Edafología. Ciencias Ambientales

Lección 4. Componentes del suelo. Fase sólida. Componentes minerales. Complejo de alteración. Alteración bioquímica.

En los climas templados o más fríos, la alteración geoquímica es un proceso muy lento por la baja temperatura reinante que atenúa los procesos hidrolíticos necesarios para la descomposición de los minerales primarios. En este ambiente, la materia orgánica sufre un proceso muy lento de humificación y permanecen en el suelo, durante largo tiempo, los primeros compuestos procedentes de su descomposición; son compuestos ácidos que neutralizan la escasa basicidad creada por la incipiente hidrólisis de los minerales primarios, lo que provoca que el pH reinante sea ácido, al contrario de los que hemos observado en las áreas de clima más cálido.

En estas condiciones, se produce una hidrólisis ácida que no afecta a las estructuras silicatadas de los minerales y solo produce un efecto modificador de los iones que sirven de enlace a dichas estructuras, siendo las más afectadas las correspondientes a los filosilicatos que, al ser más abiertas, resultan más accesibles al intercambio de los iones presentes en su interior.

El papel preponderante de la materia orgánica en este tipo de alteración mineral, es lo que hace que se denomine como bioquímica a una alteración que afecta a sustancias minerales y solo muy colateralmente a los componentes orgánicos del suelo. Según el resto de circunstancias concurrentes en el medio, se producen diversos tipos de alteración bioquímica.

Hidrólisis neutra.

Comencemos el análisis por una situación diferente de la que hemos expuesto pero que es muy frecuente en la zona templada. Es la referente a la presencia de un material calizo como roca madre del suelo.

El carbonato cálcico provoca una neutralización de los ácidos formados en la descomposición del material orgánico, por lo que se produce una hidrólisis neutra pero con una solución muy rica en calcio y con algo de silicio procedente de la escasa hidrólisis de los minerales primarios de estructura diferente a los filosilicatos.

Las ilitas que están con frecuencia asociadas a las calizas, sufren un ataque por esta solución que hace que parte de aluminio octaédrico sea reemplazado por el silicio de la solución; este aluminio va reemplazando al magnesio que había ocupado su lugar en la capa octaédrica. Se produce una disminución en los déficits de carga iniciales que provoca que las láminas se abran para permitir la salida del potasio que ahora sobra.
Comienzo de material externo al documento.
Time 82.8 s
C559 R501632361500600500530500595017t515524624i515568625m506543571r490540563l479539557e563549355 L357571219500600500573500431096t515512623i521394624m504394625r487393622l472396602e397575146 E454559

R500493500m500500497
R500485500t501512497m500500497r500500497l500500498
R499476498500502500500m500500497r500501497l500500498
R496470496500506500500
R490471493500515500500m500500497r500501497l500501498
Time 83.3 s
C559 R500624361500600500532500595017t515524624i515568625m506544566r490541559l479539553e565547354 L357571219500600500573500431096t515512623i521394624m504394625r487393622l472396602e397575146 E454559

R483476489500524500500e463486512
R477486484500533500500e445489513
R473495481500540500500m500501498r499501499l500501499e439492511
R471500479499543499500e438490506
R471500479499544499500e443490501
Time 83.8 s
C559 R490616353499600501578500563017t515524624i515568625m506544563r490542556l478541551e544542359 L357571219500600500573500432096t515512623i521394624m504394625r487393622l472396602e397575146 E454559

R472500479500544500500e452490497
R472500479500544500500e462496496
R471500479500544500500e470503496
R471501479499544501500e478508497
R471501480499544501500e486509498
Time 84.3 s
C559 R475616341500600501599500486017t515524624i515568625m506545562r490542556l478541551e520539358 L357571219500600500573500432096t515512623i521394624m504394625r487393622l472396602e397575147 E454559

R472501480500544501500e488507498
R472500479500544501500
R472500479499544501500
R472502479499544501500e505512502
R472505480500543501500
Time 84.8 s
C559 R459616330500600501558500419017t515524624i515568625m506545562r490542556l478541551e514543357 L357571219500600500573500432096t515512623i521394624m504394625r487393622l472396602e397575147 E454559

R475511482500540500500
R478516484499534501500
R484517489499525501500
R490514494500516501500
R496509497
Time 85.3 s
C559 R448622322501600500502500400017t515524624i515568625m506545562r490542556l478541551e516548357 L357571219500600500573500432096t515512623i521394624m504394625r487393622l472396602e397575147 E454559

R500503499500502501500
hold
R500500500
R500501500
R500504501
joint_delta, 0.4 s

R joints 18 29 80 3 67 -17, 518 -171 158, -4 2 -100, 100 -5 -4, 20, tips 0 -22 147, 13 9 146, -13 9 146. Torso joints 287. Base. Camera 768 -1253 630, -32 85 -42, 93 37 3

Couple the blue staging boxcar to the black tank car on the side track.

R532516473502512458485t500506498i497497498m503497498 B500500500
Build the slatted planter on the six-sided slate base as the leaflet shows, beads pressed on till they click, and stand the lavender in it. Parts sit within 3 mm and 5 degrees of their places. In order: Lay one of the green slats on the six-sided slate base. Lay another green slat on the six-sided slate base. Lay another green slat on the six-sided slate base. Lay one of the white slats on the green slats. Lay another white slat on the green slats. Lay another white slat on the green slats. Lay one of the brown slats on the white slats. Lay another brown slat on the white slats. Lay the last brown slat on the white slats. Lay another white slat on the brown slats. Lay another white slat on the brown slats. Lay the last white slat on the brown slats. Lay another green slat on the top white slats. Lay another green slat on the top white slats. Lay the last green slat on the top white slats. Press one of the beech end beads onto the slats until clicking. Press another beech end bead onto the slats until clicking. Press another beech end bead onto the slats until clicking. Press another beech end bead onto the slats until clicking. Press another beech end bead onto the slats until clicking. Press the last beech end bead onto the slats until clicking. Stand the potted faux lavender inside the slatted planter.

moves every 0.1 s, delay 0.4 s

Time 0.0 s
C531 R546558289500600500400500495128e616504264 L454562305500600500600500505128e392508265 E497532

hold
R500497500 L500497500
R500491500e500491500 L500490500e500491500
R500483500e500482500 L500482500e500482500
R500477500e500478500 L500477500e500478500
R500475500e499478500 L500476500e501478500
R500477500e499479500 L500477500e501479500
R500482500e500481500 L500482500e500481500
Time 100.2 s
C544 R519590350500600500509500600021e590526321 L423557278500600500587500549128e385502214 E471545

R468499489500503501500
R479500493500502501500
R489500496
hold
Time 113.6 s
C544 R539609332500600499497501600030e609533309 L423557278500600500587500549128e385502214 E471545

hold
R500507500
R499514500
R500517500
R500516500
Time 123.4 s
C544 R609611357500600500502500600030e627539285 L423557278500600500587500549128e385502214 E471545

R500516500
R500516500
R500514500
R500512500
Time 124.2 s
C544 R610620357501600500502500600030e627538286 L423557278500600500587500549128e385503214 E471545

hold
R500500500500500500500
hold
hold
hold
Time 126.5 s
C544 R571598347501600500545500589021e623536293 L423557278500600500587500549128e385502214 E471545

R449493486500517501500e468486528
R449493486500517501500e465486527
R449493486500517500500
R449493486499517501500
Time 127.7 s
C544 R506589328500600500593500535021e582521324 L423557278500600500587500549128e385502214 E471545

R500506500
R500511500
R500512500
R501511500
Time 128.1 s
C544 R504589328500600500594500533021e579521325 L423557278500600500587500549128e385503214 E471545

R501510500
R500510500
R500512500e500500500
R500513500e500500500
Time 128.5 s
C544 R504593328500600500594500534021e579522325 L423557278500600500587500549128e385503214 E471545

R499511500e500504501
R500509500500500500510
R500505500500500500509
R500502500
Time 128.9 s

Esa apretura de las láminas es aprovechada por el calcio presente, y por el magnesio desplazado, para ir sustituyendo al potasio interlaminar y forzando la apertura de las hojas micáceas por el mayor tamaño de estos elementos. El resultado es un mineral sin sustituciones en la capa tetraédrica, con una capa octaédrica alumínica con escasas sustituciones magnésicas, y con los deficits de carga satisfechos por elementos hidratados que elevan el espaciado basal. La ilita inicial se ha transformado en una montmorillonita, más estable en el suelo.

Mica
Mica abierta

 

El suelo solo ha sufrido un leve proceso de alteración en el contacto del horizonte A con el material original lo que da lugar a un horizonte Bw, además de haber sufrido un lavado de los carbonatos, no muy intenso porque estos procesos se dan en medios algo confinados que impidan un lavado total del calcio procedente de la caliza. El suelo así generado se conoce como Cambisol y posee una buena capacidad de retención de iones por la presencia de la esmectita formada, aunque el contenido en arcilla no es muy elevado y la retención de agua es poco importante, lo cual no tiene demasiada importancia en un clima con suficiente precipitación y de baja evaporación por su temperatura fresca.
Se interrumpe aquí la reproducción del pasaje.